After we demonstrated that enzymatic activity can be preserved we were also interested in the purities of the obtained fractions. Based on the results of the critical solvent concentration and the function of enzymatic activity in relation to the acetone concentration (Figure 2a and 2b) high purity of the early active CPC fractions (Figure 5) could be expected. The SDS-PAGE analysis of selected CPC fractions confirmed our expectations. The molecular size of the major protein of approximately 69 kDa in fraction 3 confirmed the previous results, where we could show that enzymes of the same molecular size (66 kDa) are responsible for specific carotenoid cleavage in tea leaves . The difference of 3 kDa can be easily explained with the limited accuracy of the mass determination by SDS-PAGE. The activity detected in later fractions is most likely related to the 48 kDa protein .

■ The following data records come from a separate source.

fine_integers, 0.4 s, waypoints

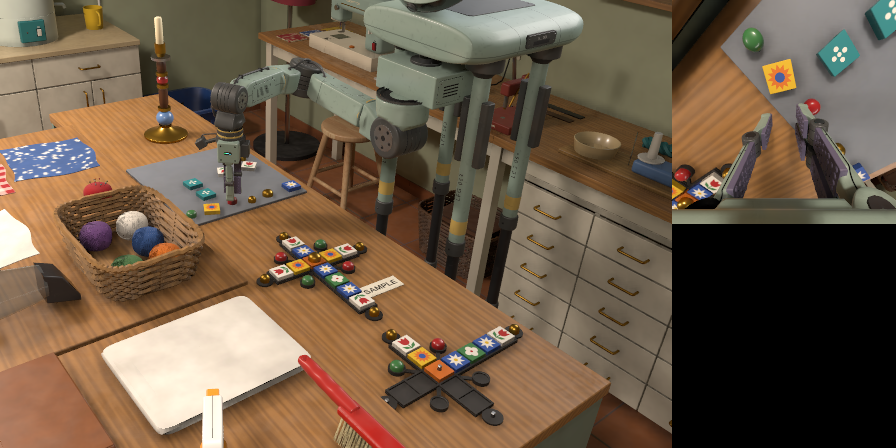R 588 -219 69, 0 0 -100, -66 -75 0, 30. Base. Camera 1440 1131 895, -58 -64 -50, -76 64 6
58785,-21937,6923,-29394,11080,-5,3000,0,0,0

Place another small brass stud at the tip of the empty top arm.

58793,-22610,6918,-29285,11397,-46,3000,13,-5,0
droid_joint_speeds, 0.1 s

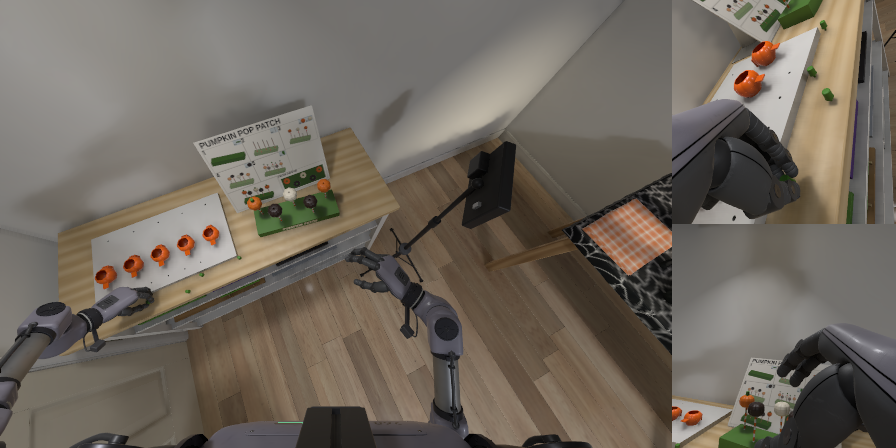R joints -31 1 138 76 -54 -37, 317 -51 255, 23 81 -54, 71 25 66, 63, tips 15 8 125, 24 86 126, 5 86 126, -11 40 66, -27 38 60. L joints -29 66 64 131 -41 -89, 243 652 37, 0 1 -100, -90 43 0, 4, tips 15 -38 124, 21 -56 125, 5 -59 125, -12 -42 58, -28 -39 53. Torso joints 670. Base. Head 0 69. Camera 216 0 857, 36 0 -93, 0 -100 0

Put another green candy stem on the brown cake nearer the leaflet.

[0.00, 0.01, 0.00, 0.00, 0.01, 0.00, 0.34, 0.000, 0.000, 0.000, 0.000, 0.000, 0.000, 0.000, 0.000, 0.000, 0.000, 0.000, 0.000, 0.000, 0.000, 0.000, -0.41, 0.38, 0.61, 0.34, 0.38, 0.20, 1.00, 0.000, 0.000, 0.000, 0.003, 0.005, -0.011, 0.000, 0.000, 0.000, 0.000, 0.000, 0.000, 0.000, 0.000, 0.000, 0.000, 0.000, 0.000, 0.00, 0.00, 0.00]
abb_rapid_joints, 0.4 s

Our presented results show that CPC is an excellent tool for the isolation of active plant enzymes from crude extracts. We could demonstrate that the isolation of enzymes under optimized separation conditions leads to active enzymes of high purity.
We gratefully thank the National Institute of Vegetable and Tea Science, Kanaya, Shizuoka Prefecture Japan, for the tea. This work was supported by the German Academic exchange service (D/06/42811).